Defunct Protestant denomination

The Congregational Union of Australia was a Congregational denomination in Australia that stemmed from the Congregational Church in England as settlers migrated from there to Australia.

Congregational Churches existed in all states and territories of Australia at some time. The oldest Congregational Church was founded in Hobart in 1830 by Frederick Miller.

==History==
One of the earliest and most influential Congregational ministers in early times was Thomas Q. Stow, who built the first church in South Australia.

Some of the first Congregational Churches established in each Australian state included the Pitt St church in Sydney, Stow Memorial Church (now Pilgrim Uniting) in Adelaide, Collins Street (now St Michael's) church in Melbourne, Trinity (now Trinity Uniting) in Perth, and National Memorial Church (now City Uniting) in Canberra.

The NSW branch of the denomination, the Congregational Union of New South Wales, was incorporated by an Act of the New South Wales Parliament, The Congregational Union Incorporation Act 1882.

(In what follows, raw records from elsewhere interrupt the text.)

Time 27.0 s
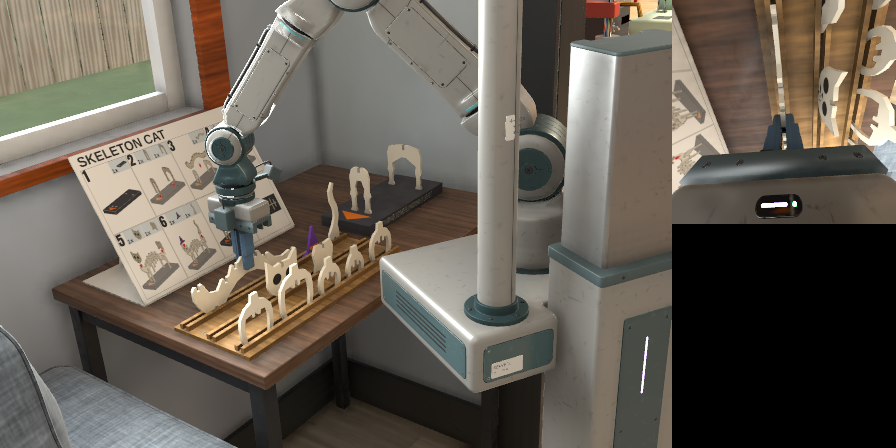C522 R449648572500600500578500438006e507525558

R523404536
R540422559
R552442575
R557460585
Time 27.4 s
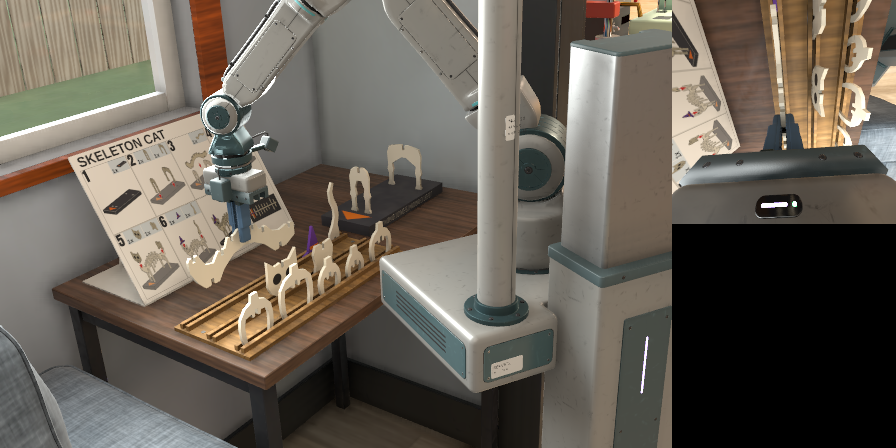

The Congregational Church was the first Christian denomination in Australia to ordain women, with the first female ordained being Winifred Kiek in 1927.

==Dissolution==
The Union dissolved in 1977 when the Uniting Church in Australia was formed. 260 of the congregations that had previously formed the Union joined the new Uniting Church. The Uniting Church union also included the Methodist Church of Australasia and the Presbyterian Church of Australia.

However, 40 other congregations that had previously formed the Union objected to joining the new Uniting Church and formed the Fellowship of Congregational Churches instead. In 1995, there was a split within that Fellowship, with some more ecumenically-minded congregations leaving to form the Congregational Federation of Australia.

Today, there are, therefore, three Christian organizations that can claim to be direct 'descendants' of the Union.